Mental health care begins with awareness

Although May is the month of mental health, the consequences and increasing visibility of mental health problems seem to surround us.

After the COVID-19 pandemic, mental health issues – suicide, drug use, domestic violence – were at the forefront of health and human services.

The NAMI Advocacy and Support Organization notes the importance of recognizing the prevalence of mental illness so that sufferers do not feel lonely, and working to reduce stigma and improve access to treatment for those who struggle is often silent.

But it seems that even as mental health problems are more prevalent in local and national conversations, there is a worsening crisis in drug use and suicide, especially among young people. Sober statistics:

• Every 5th adult experiences mental illness each year.

• Every 6 young people between the ages of 6 and 17 experience a mental health disorder each year.

• Half of all mental illnesses in life begin at age 14, 75 percent – before age 24.

• Suicide is the second leading cause of death among people aged 10 to 34 years

The pandemic has exacerbated many of these figures:

• Every 6 teenagers have experienced a major depressive episode; 3 million had serious thoughts of suicide.

• Every 5 young people reported that the pandemic had a significant negative impact on their mental health.

• Every 10 people under the age of 18 have experienced a mental health disorder after being diagnosed with COVID-19.

• Increased alcohol consumption was noted by 15 percent of adolescents and 18 percent of adults.

• Increased drug use is reported by 15 percent of adolescents and 19 percent of adults.

A pandemic is not the only factor. I am writing earlier this month The New York Times Morning Newsletter David Leanhardt calls the “sadness” among teenagers a crisis that began around 2009, when technology and social media were increasingly used.

Apple began selling the iPhone in 2007. Facebook opened to the public in late 2006, and one-third of Americans used it until 2009, according to the Times. “The impulse use of digital technology has changed the daily rhythms of life,” Leanhardt writes.

This has forced teens to spend less time on personal activities such as dating, hanging out with friends and attending church. The use of technology has also helped reduce exercise and sleep, which is believed to contribute to depression. Modern parenting strategies, among other factors, also play a role. But digital technologies – whether it’s social networking, video games, text messaging or other online activities – play a big role, many experts say.

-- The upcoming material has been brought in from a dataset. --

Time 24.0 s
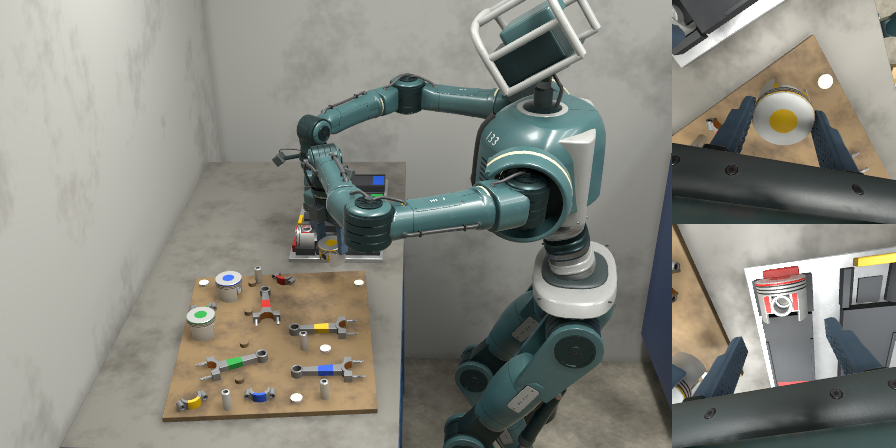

Not only teenagers are worried. As the older adult population grows and becomes more diverse, mental health problems increase in this age group as well. The pandemic and social isolation affected both the elderly and the young.

“We know that social isolation negatively affects the elderly and can lead to feelings of loneliness and depression, which can negatively affect their physical and mental health and lead to a higher risk of death,” said Secretary of State for Aging Robert Torres. -release for Mental Health Day for the Elderly. “We also need to eliminate any stigma and myths surrounding older people and mental health that may prevent them from seeking help.”

Torres noted that one common myth is that depression is a normal, inevitable part of aging. However, when people face depression, it is often possible to successfully treat people, allowing them to live with a better sense of mental health and well-being.

The second mental health myth about aging is that suicide is a problem only among young people. “According to the Centers for Disease Control and Prevention, suicide rates are highest among men aged 65 and older, which is a clear indication of unmet mental health needs in the elderly,” Torres said.

Awareness of mental health issues is crucial to accepting and helping those in need. But even more important is knowing how to get help. None of the mental illnesses and their families need to go through this darkness alone. If you or any of your acquaintances suffer, there are resources. Feel free to contact and get help.

Here are a few places to start: the Department of Social Services’s Mental Health Support Service and Hotline, Persevere PA: 1-855-284-2494 (TTY: 724-631-5600); National Suicide Prevention Line: 1-800-273-TALK (8255); Suicide Prevention National Line: 1-888-628-9454; Crisis text line: PA text at 741741; Veterans Crisis Line: 1-800-273-TALK (8255); Disaster help phone: 1-800-985-5990; The Trevor Project Lifeline (LGBTQ): 1-866-488-7386 The Beginning Text at 678-678; Trust phone Trans: 877-565-8860 and link PA: 1-800-753-8827.